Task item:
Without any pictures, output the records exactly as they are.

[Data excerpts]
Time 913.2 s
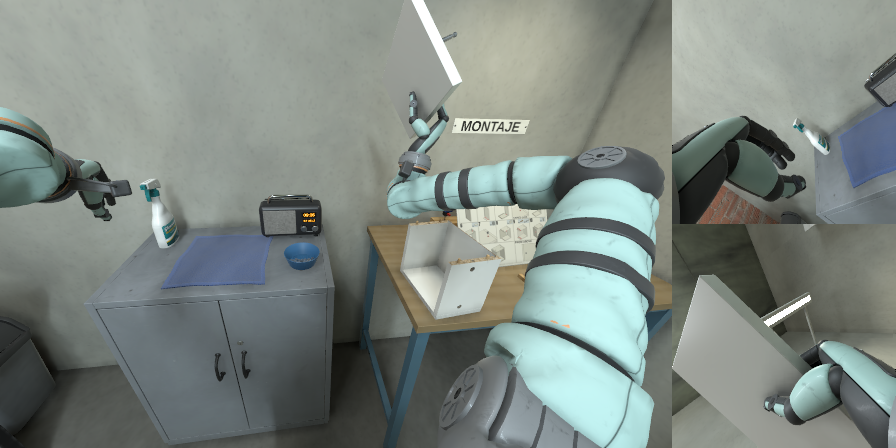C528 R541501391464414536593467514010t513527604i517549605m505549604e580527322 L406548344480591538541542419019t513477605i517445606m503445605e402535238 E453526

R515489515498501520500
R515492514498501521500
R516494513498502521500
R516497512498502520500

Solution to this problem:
Time 913.2 s
C528 R541501391464414536593467514010t513527604i517549605m505549604e580527322 L406548344480591538541542419019t513477605i517445606m503445605e402535238 E453526

R515489515498501520500
R515492514498501521500
R516494513498502521500
R516497512498502520500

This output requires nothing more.